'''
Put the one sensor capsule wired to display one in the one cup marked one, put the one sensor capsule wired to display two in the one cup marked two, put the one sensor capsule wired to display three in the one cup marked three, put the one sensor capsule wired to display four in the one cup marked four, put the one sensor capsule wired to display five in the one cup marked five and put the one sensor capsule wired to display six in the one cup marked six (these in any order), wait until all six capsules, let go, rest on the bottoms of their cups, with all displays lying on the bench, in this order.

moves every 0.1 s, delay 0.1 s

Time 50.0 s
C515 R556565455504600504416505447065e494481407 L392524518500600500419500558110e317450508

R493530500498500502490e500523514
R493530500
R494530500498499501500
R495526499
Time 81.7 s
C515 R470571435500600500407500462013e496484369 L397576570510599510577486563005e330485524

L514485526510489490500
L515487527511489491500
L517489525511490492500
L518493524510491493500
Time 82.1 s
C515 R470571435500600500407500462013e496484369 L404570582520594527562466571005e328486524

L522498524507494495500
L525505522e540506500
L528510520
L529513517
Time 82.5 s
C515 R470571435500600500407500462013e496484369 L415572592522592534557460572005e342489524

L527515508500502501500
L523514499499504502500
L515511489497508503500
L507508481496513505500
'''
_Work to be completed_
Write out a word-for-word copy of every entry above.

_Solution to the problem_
Put the one sensor capsule wired to display one in the one cup marked one, put the one sensor capsule wired to display two in the one cup marked two, put the one sensor capsule wired to display three in the one cup marked three, put the one sensor capsule wired to display four in the one cup marked four, put the one sensor capsule wired to display five in the one cup marked five and put the one sensor capsule wired to display six in the one cup marked six (these in any order), wait until all six capsules, let go, rest on the bottoms of their cups, with all displays lying on the bench, in this order.

moves every 0.1 s, delay 0.1 s

Time 50.0 s
C515 R556565455504600504416505447065e494481407 L392524518500600500419500558110e317450508

R493530500498500502490e500523514
R493530500
R494530500498499501500
R495526499
Time 81.7 s
C515 R470571435500600500407500462013e496484369 L397576570510599510577486563005e330485524

L514485526510489490500
L515487527511489491500
L517489525511490492500
L518493524510491493500
Time 82.1 s
C515 R470571435500600500407500462013e496484369 L404570582520594527562466571005e328486524

L522498524507494495500
L525505522e540506500
L528510520
L529513517
Time 82.5 s
C515 R470571435500600500407500462013e496484369 L415572592522592534557460572005e342489524

L527515508500502501500
L523514499499504502500
L515511489497508503500
L507508481496513505500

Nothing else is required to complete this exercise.